In the eyes of Malipo-based independent scholar Adrew Deng, the war did not leave border residents with hatred. Deng said the connection between the Chinese and Vietnamese in the border region, who have shared the same culture, ethnicity and close kinship for hundreds of years, cannot be broken so easily.

What the border residents care about is how to jointly overcome difficulty and help each other strive for a better life, said Deng .

No one is sure how many wartime weapons, such as land mines, were left in Malipo's border villages or where they are. The mines, hidden in and around villagers' farmland, have cost residents arms and legs and even their lives. They are reminders of the history of a region that has moved forward without the memory of the war's wounds.

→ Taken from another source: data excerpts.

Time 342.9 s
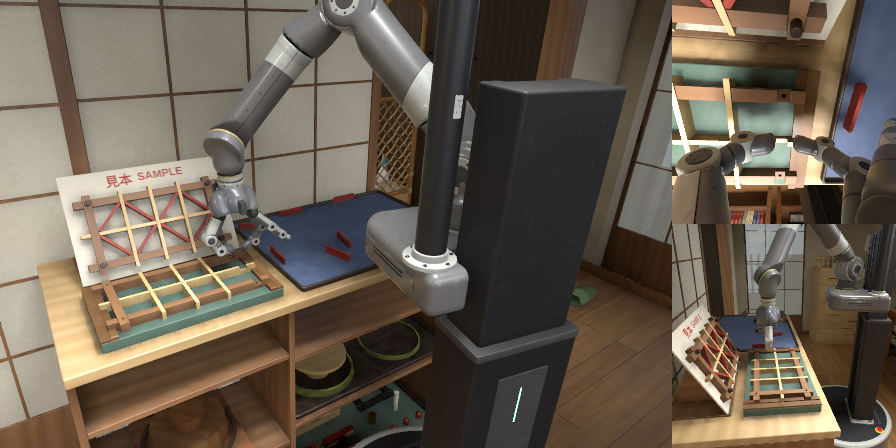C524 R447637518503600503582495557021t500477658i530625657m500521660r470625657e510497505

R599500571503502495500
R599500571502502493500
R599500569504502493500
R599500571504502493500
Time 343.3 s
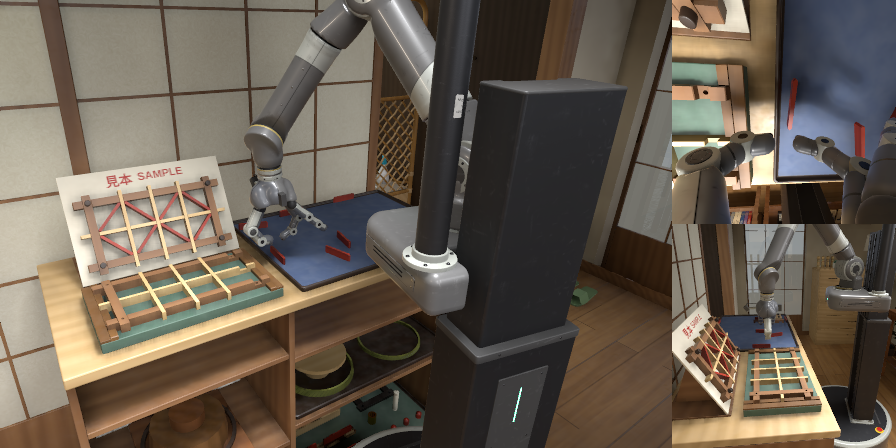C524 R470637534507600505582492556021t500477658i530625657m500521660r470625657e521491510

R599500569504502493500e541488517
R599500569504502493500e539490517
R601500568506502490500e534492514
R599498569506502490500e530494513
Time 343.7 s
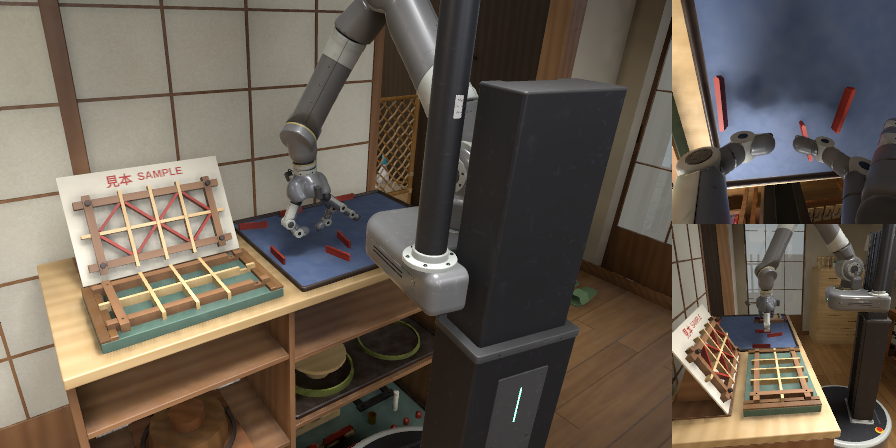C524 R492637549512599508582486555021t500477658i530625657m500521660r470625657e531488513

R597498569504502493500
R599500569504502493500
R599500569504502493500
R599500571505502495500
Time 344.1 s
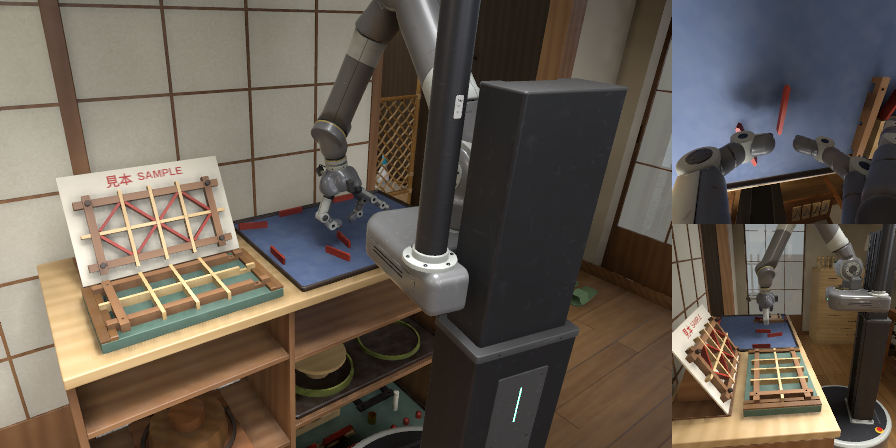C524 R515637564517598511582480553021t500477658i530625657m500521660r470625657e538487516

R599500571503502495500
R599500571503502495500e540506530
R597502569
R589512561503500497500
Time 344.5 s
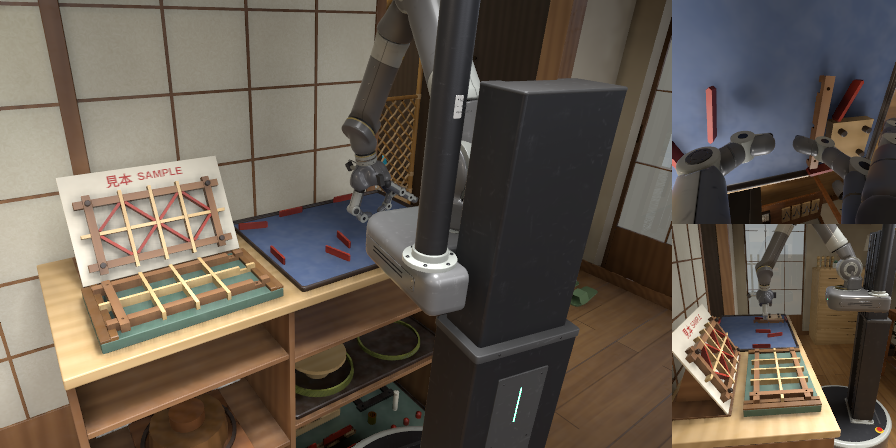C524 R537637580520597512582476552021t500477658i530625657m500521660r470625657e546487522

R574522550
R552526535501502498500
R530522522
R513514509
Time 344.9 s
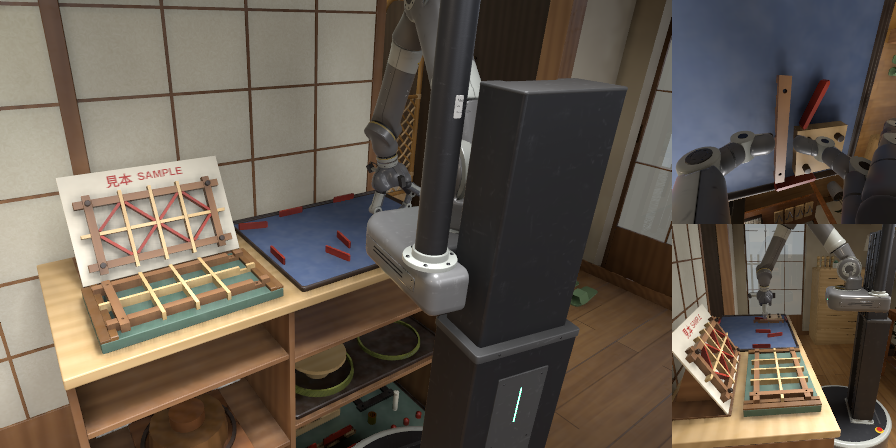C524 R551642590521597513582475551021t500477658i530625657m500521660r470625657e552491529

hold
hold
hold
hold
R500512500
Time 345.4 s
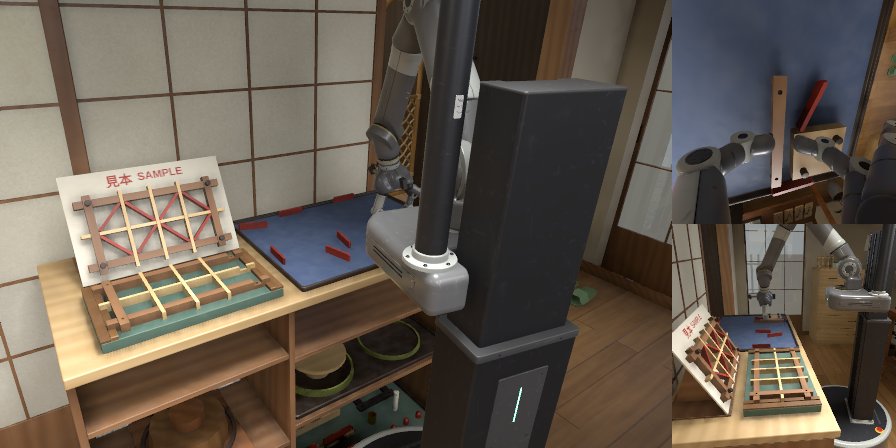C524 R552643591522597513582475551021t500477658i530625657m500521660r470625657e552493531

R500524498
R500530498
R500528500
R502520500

On November 16, 2018, the last minefields along the China-Vietnam border were handed over to local residents, marking the official completion of the third large-scale land mine clearance operation in the Yunnan section of the China-Vietnam border, Xinhua reported.

Thirty years ago, this was the frontline of the Chinese-Vietnam War. Land mines were the most effective weapon to impede enemies. Soldiers would spend their time laying mines during the short intervals when both sides weren't shooting.

About 700 meters away from the county sits a martyr memorial park where more than 900 martyrs who died during the war are buried. The martyrs are not forgotten by histoty as the park is often visited by war survivors and visitors.  Visitors were offering flowers at the park when a Global Times reporter visited the site on Saturday. The park is also a site for patriotic education.

The war of decades ago has not left hatred, and the governments of the two sides have made constant efforts to maintain sound and steady momentum for bilateral cooperation in recent years.

The fifth high-level border meeting between the Chinese and Vietnamese militaries opened in November 2018 in South China's Guangxi Zhuang Autonomous Region, with the two sides pledging to maintain stability in border areas.